In the case of clinical trials, especially multi-center clinical trials, institutional issues and structural issues in science in general are likely to be less important than individual factors. In addition, with a few exceptions such as the Fiddes case and the Snyder−Peugeot case noted in the introduction, direct financial gain does not appear to be a major motivating factor. One intriguing suggestion is that physician-scientists simply may be less rigorous than other scientists in their approach to clinical trials:

“It is our sense, primarily experiential and impressionistic in nature, that honesty in research work as a fundamental rule is valued more strongly among scientists than among physicians… Physicians tend to evaluate research in terms of harm or benefit to patients rather than in terms of adherence to the rigorous norms of scientific investigation” [58].

Years after this speculation was published, some support for this view was inadvertently supplied by Poisson in his explanation of why he falsified eligibility data on NSABP trials:

“I believed I understood the reasons behind the study rules, and I felt that the rules were meant to be understood as guidelines and not necessarily followed blindly. My sole concern at all times was the health of my patients. I firmly believed that a patient who was able to enter into an NSABP trial received the best therapy and follow-up treatment… Maintaining the proper balance between good clinical care and rigid research methods is not an easy task” [59].

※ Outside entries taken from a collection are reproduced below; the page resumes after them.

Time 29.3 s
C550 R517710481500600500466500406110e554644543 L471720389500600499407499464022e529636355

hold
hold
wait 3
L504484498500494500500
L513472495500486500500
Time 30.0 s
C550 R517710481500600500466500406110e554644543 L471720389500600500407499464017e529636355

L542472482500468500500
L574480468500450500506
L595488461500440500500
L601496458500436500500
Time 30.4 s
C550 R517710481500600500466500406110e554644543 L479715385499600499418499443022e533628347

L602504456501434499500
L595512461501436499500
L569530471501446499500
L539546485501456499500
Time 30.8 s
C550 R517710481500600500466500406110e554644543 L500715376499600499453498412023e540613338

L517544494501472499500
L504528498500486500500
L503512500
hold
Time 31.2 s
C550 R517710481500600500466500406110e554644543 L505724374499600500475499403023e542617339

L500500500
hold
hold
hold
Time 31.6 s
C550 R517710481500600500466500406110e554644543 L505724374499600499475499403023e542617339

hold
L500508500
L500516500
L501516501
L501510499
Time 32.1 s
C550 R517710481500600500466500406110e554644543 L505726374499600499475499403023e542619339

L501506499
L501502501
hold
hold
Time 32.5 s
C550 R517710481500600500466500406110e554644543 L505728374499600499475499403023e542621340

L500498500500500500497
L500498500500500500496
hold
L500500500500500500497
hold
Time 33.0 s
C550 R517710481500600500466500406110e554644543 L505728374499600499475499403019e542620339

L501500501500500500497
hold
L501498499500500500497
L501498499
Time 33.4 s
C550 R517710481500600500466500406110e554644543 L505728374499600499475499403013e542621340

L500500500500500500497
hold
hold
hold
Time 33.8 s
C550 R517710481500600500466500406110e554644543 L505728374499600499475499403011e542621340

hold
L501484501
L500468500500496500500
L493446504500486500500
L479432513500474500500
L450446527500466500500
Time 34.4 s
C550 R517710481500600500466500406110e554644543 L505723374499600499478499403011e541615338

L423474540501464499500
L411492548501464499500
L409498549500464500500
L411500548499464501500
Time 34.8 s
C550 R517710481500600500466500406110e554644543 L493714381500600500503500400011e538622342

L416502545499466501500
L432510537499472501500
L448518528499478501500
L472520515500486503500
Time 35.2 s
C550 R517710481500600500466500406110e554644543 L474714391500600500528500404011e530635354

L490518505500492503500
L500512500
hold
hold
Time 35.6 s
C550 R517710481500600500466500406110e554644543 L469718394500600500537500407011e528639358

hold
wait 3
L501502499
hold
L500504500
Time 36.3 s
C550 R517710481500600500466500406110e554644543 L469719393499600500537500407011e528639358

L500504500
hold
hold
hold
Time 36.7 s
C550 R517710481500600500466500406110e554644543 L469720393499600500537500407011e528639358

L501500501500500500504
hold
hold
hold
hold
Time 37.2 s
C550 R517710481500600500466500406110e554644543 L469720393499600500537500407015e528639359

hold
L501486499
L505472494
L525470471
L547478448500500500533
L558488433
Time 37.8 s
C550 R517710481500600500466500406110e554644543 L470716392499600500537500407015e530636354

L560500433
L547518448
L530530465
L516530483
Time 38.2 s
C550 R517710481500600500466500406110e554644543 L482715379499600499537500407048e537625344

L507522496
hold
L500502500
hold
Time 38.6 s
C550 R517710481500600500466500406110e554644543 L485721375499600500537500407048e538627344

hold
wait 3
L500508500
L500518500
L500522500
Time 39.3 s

In addition to the usual suggestions for preventing misconduct implied by consideration of the various factors involved (training in the ethics of research, improved mentoring, increased supervision, etc.), none of which have been proven to be effective, statistical procedures may also play a role. In particular, central statistical monitoring, an effective tool for detecting data fraud in clinical trials as part of a general data quality assurance program, may also function as a deterrent to committing such fraud in the first place for trials in which such monitoring is known to be in place [1, 60, 61]. Such procedures should be applied more commonly in multi-center clinical trials.

Summary

Despite the large and growing literature on the prevalence, causes and prevention of research misconduct in science in general and in clinical trials in particular, reliable empirical evidence to support the discussion remains in short supply. This situation exists in part because of the difficulties in definitions and in part because of the difficulties in designing and conducting studies in this area. However, the available evidence taken as a whole suggests that the most serious forms of misconduct, fabrication and falsification, are relatively rare, albeit perhaps higher than assumed by most scientists, whereas other questionable research practices are quite common. In addition, most discussions of the causal factors in misconduct are not based on reliable empirical evidence. Thus, prevention measures which are based on assumptions about causal factors are also liable to be misguided. More rigorous studies of the prevalence, causal factors and potential prevention strategies for research misconduct are needed.